Caudillismo, populismo, revolución: los valores democráticos no la han tenido fácil integrándose al imaginario colectivo en América Latina. La inestabilidad institucional ha sido una constante en la historia republicana de la región. Los números son elocuentes: en el siglo XIX existieron 115 constituciones en los 18 países de Latinoamérica. Estas eran percibidas como un medio para alcanzar un fin, no como documentos inviolables que debían servir a ideales y nunca a hombres, como sucedió en Estados Unidos.

Había ya en aquel momento una obsesión personalista con líderes carismáticos que modificaban la carta magna cual traje a la medida, sin mayor legitimación que la de su carisma y, posiblemente, el supuesto carácter social de las modificaciones. Eran los tiempos del caudillismo, aquel fenómeno político en el que se le otorga una potestad casi absoluta al líder carismático en cuestión. Las propuestas violentas o golpistas de este se ven entonces justificadas por su supuesta autoridad moral. Los conceptos republicanos no estaban arraigados en la población, y el caudillismo prevaleció (y prevalece).

Los colonizadores españoles no habían dejado terreno fértil para las ideas democráticas. Mientras que pensadores ilustrados como Hobbes, Locke y Adam Smith influenciaron a gran parte del mundo intelectual inglés a partir del siglo XVII, en España prevalecieron conceptos medievales acerca del poder. El pragmatismo de la Ilustración acercaba a parte de Europa al liberalismo y la democracia, pero la tradición monárquica española era dura de matar: hasta bien entrado el siglo diecinueve continuó justificándose el poder por medio de la gracia de Dios.

Para la Corona española la influencia de Tomás de Aquino fue inmensa. Este era un filósofo humanista, pero medieval en cuanto a su concepto de Estado. Para Aquino, la soberanía provenía de Dios y fluía hasta el pueblo, pero quien debía interpretarla era la autoridad, elegida por Dios. El monarca mandaba en forma absolutista y los súbditos servían. Esta glorificación de la Corona llevó a que en la antesala a las guerras de Independencia se protestara en contra de la autoridad local (virreyes o alcaldes), mientras que la legitimidad real no era puesta en duda.

Tuvo que haber un vacío de poder durante la invasión napoleónica para que se cuestionase el orden tradicional en las colonias americanas. Fue entonces cuando por primera vez el liberalismo empezó a abrirse camino en España: nacieron las cortes de Cádiz. Fácilmente podemos imaginar la inexistencia fáctica de los valores liberales en Latinoamérica durante aquellos años, producto de una herencia intelectual española que había sido exclusivamente monárquica. Solo algunas élites privilegiadas habían tenido acceso a los autores de la Ilustración. Bolívar y Miranda fueron ávidos lectores de Montesquieu, Hobbes y Adam Smith, sin lo cual probablemente no hubiesen llevado a cabo la épica independentista. La población general, atada todavía a un orden feudal y esclavista, heredó inevitablemente el binomio monárquico rey/súbdito, y lo trasladó al recién llegado orden republicano.

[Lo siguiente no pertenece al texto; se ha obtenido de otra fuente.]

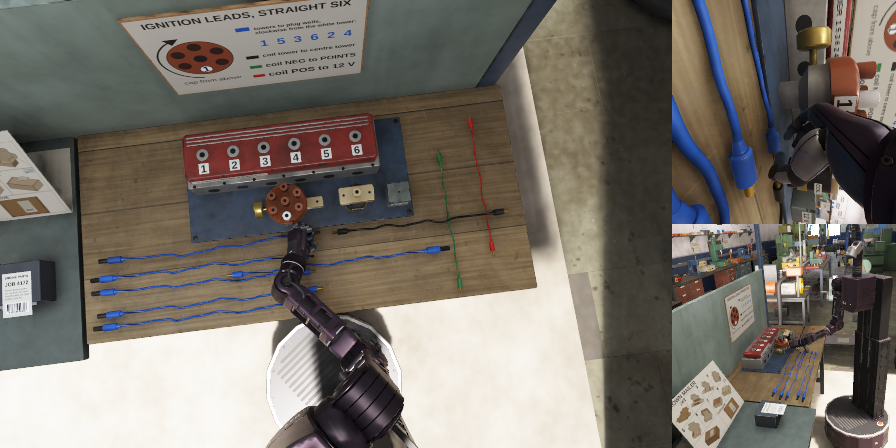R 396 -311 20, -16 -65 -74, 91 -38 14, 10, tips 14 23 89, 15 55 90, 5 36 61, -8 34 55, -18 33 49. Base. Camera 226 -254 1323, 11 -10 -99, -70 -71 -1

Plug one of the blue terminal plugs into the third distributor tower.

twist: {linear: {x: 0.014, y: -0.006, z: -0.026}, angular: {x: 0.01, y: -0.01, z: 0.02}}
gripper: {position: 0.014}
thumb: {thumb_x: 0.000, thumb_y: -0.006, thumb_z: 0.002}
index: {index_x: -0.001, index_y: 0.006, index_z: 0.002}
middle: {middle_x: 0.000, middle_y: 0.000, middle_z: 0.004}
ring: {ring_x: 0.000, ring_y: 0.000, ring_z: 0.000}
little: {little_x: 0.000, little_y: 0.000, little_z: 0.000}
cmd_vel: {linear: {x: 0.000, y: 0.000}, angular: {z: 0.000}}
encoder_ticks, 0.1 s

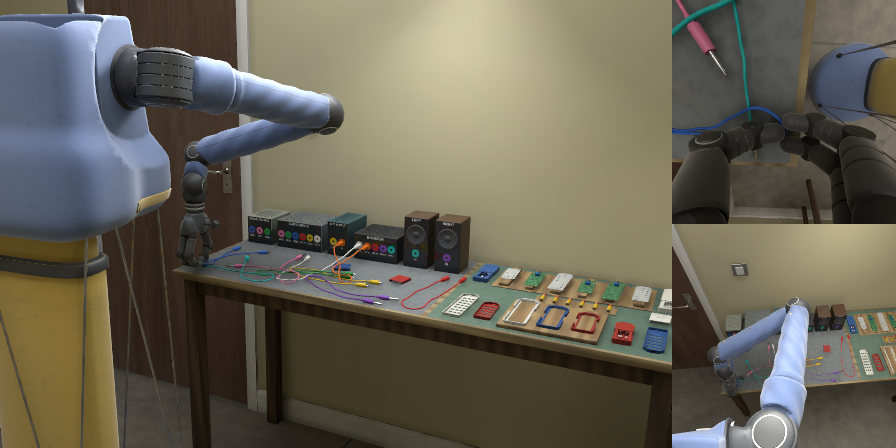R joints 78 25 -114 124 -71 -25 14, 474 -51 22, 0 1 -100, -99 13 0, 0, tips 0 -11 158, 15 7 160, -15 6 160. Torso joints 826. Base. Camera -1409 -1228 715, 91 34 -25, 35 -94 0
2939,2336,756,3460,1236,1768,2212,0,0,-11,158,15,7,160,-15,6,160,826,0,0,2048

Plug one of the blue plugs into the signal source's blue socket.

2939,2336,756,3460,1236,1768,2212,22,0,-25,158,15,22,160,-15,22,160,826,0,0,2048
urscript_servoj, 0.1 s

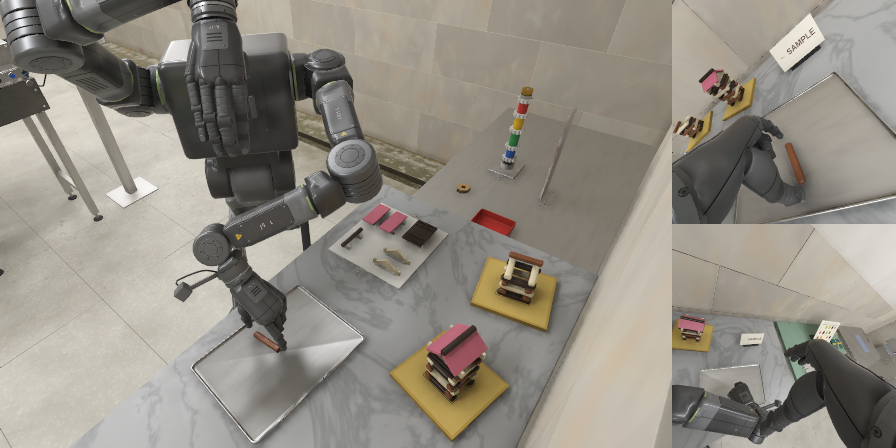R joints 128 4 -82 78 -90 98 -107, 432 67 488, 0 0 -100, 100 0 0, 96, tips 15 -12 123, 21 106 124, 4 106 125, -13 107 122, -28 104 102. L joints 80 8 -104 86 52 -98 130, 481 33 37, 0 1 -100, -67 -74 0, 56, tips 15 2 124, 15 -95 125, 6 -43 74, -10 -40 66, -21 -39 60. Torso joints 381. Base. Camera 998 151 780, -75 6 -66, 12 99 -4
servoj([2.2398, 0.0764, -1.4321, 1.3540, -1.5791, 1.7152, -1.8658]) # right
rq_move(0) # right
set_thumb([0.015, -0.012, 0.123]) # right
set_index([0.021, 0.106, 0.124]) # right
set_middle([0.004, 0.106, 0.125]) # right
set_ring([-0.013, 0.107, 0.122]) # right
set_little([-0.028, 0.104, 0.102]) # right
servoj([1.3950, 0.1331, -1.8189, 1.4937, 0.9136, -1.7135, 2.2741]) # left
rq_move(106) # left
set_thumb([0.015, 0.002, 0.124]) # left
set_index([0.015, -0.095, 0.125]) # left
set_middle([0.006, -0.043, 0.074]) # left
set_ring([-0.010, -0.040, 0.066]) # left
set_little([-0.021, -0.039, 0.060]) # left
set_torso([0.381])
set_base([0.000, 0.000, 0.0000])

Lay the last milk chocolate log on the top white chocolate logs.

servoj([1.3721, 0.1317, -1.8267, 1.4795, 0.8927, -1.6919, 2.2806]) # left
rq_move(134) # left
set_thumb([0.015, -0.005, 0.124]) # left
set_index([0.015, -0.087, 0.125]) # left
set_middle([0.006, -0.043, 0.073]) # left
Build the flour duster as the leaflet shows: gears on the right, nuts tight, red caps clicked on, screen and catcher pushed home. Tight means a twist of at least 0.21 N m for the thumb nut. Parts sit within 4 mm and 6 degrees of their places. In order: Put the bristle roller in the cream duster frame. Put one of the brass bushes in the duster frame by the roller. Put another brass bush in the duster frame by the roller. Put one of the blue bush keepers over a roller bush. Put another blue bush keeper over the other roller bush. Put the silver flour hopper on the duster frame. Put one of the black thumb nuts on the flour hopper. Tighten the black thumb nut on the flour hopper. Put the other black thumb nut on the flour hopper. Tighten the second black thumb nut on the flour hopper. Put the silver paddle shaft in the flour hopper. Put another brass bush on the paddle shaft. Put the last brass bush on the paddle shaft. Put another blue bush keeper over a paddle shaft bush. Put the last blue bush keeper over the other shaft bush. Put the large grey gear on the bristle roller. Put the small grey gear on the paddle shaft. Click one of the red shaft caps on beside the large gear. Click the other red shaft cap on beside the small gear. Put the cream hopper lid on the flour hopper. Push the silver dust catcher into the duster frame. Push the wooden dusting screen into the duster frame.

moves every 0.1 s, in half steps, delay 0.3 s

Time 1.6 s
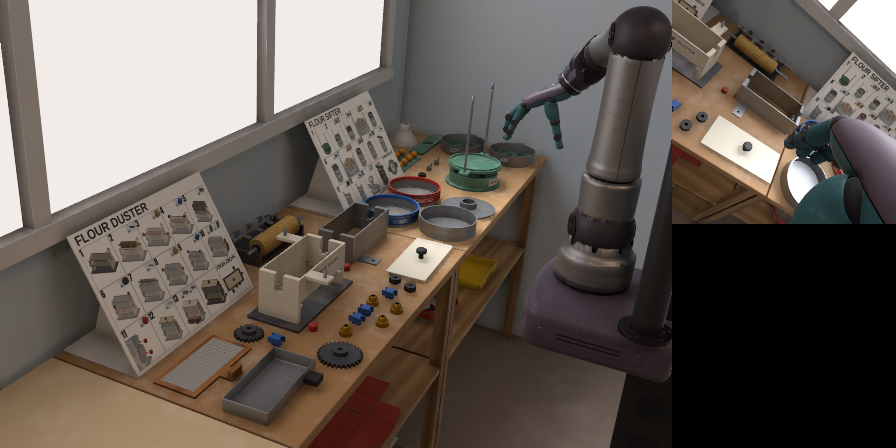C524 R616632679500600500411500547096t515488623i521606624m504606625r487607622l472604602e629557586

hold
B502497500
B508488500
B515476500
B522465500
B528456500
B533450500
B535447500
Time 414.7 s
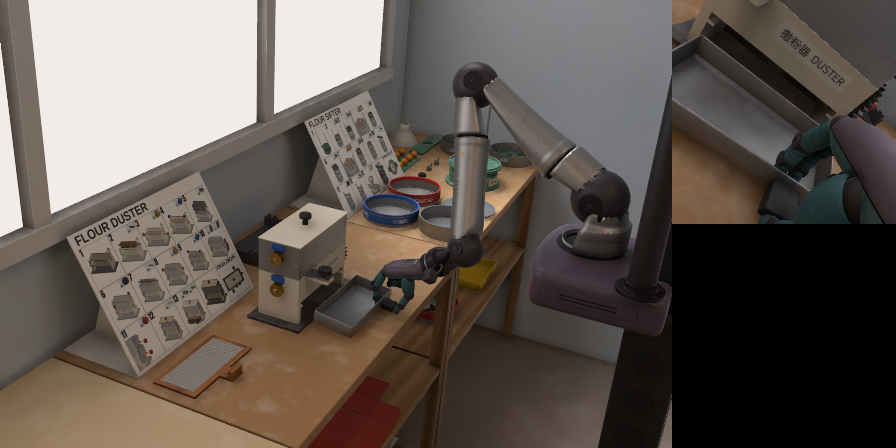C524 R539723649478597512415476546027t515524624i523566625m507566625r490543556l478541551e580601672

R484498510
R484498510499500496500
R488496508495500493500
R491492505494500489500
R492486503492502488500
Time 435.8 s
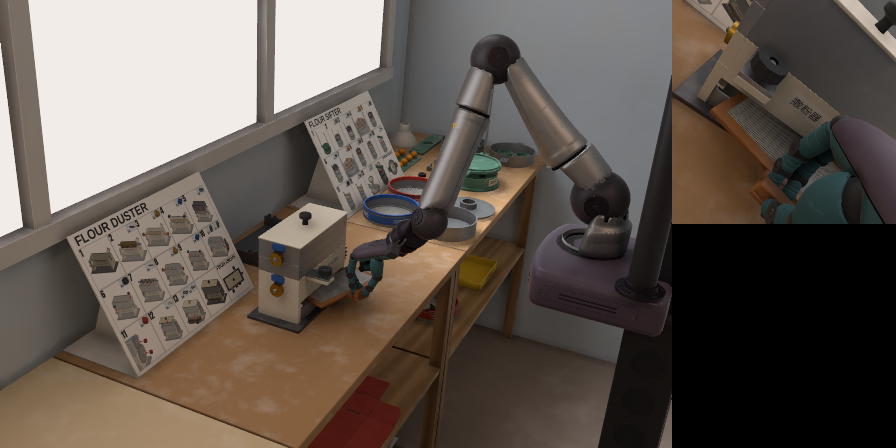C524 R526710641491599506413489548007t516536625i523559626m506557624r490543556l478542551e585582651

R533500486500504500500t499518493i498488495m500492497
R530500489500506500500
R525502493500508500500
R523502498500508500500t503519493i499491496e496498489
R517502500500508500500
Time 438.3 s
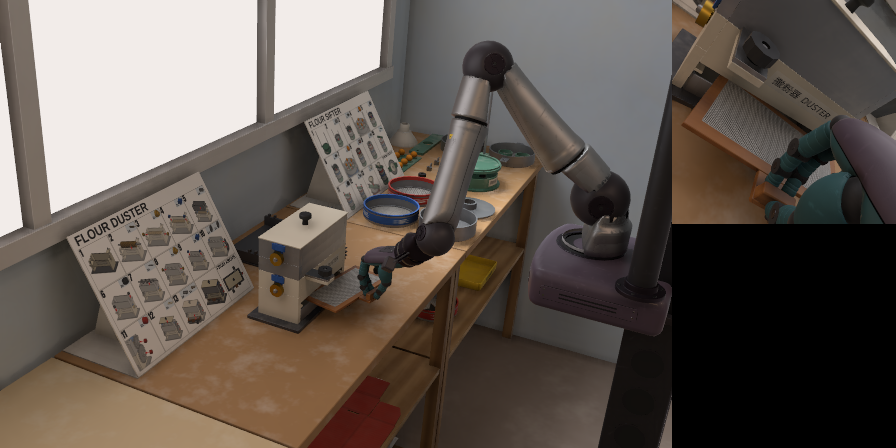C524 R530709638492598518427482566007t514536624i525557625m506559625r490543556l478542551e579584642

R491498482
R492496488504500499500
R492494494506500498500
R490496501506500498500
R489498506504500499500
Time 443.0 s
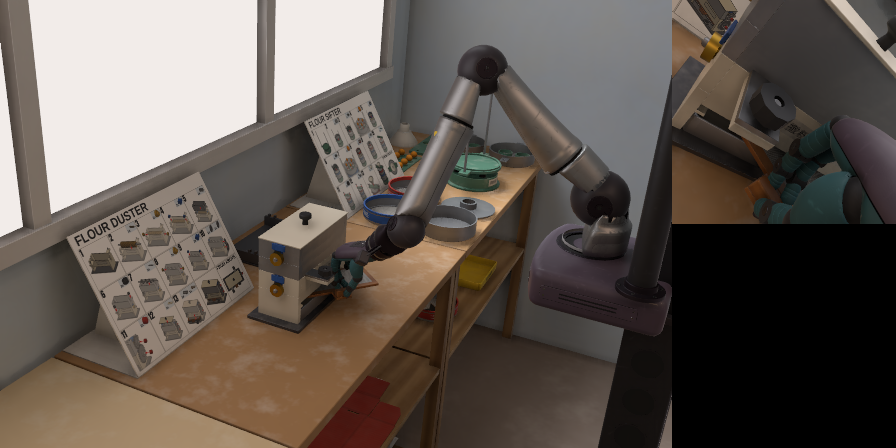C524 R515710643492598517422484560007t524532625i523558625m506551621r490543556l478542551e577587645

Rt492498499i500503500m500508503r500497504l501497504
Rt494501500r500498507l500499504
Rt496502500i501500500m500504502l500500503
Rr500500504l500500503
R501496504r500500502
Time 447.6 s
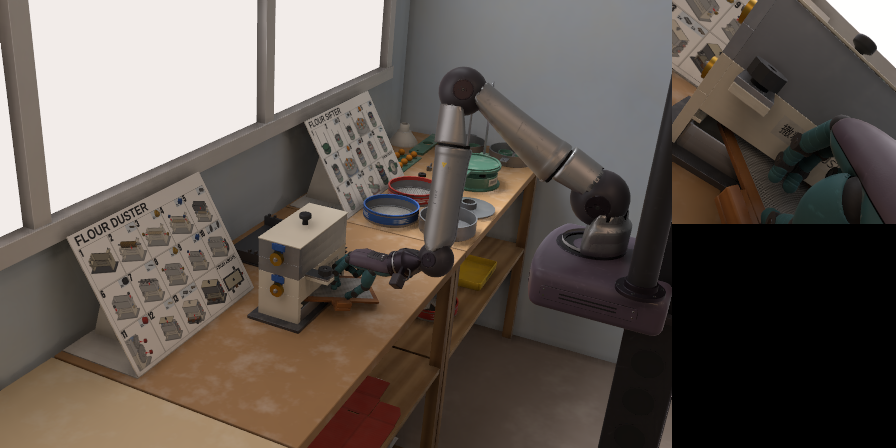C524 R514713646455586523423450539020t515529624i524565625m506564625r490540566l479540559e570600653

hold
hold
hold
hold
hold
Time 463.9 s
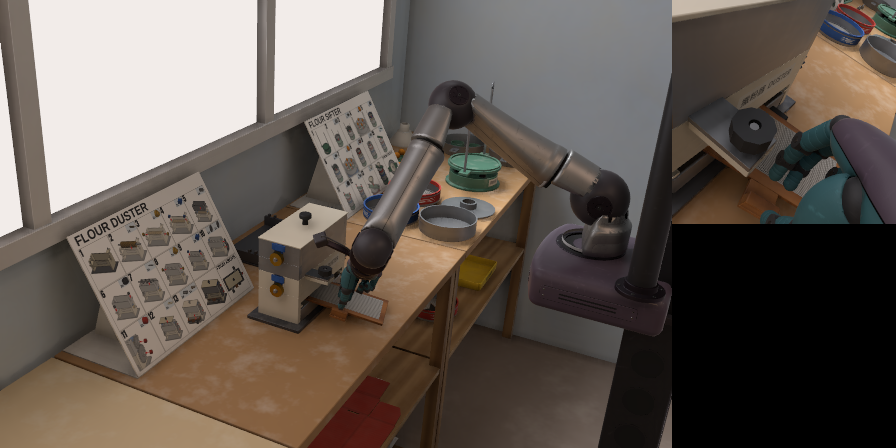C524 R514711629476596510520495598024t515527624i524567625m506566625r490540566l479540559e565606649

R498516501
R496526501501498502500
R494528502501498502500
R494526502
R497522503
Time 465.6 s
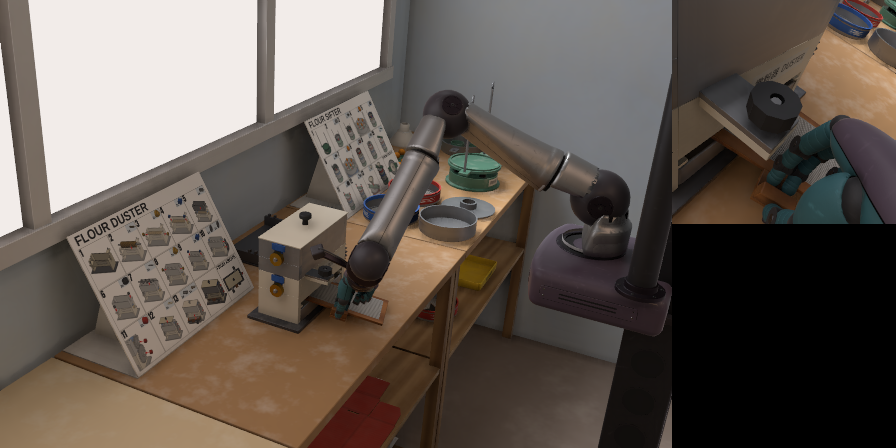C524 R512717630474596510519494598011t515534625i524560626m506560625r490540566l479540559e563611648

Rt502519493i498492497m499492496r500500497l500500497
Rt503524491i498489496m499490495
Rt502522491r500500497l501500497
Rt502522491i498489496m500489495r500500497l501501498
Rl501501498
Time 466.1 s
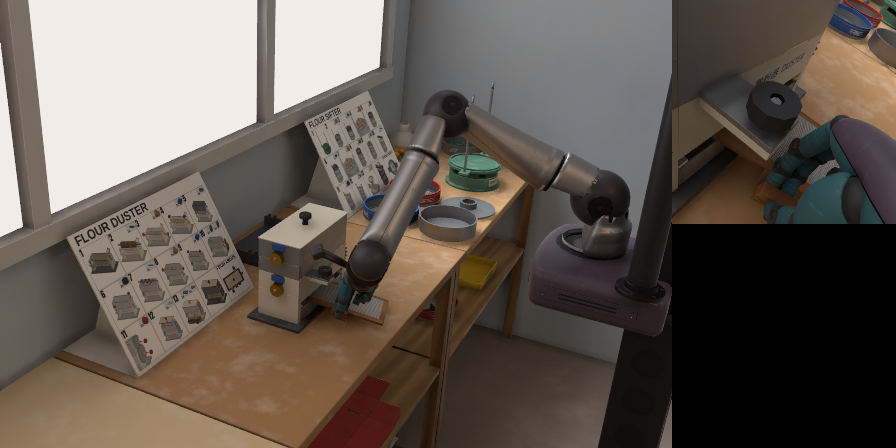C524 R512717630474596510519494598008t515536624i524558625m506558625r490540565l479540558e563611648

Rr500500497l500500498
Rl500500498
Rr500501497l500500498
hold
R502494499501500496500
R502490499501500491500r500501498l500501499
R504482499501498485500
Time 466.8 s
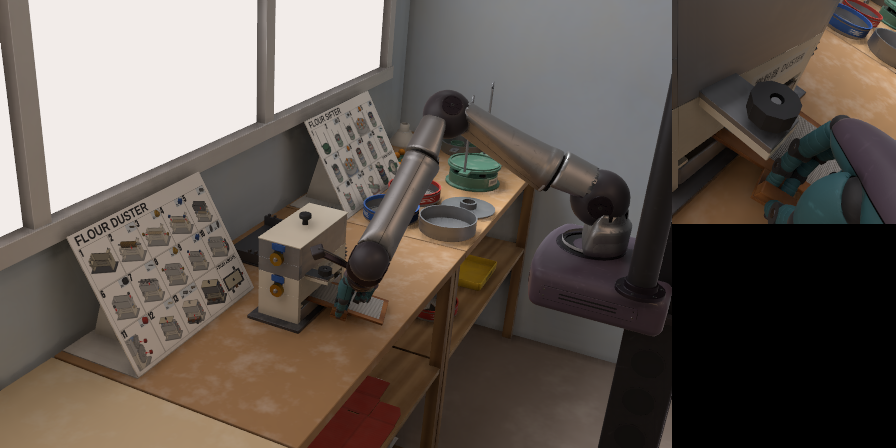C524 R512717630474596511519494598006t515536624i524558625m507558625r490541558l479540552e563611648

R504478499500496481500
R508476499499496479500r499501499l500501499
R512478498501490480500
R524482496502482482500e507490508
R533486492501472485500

La legitimidad divina que hasta entonces tenía el rey tuvo su versión laica en la entrega ilimitada de poder al caudillo. Al primero lo legitimaba la gracia de Dios y al segundo el carisma, pero ambos gozaban de un aura mítica que no permitía reparar en cuestionamientos de orden legal o constitucional. Los conceptos “República” y “democracia” representaban ideas abstractas que no pudieron establecerse como elementos legitimadores frente al poder magnético del caudillo carismático.

Esta tradición tuvo por necesidad una influencia enorme en el desarrollo de los gobiernos populistas que vimos el siglo pasado y que seguimos viendo en la actualidad. Se le atribuyen características mesiánicas a un líder que promete el regreso a un mejor pasado o un salto a futuros utópicos, y los cambios a la constitución fluyen con total naturalidad. La herencia monárquica hecha caudillismo llega a la modernidad en figuras como Chávez o Lula. El carisma se convierte una vez más en el elemento decisivo, se manipula a la opinión pública apelando a las emociones del electorado y la irracionalidad empieza a dominar el paisaje político.

El mundo intelectual de la colonia dejó como herencia una inestabilidad institucional que, unida a la omnipresente desigualdad social de la región, le abre las puertas a tendencias populistas de diversos tintes ideológicos. Las repúblicas latinoamericanas, construidas sobre arena, difícilmente pueden aguantar esas turbulencias. Ahí está, como la más lamentable evidencia, la “República Bolivariana de Venezuela”.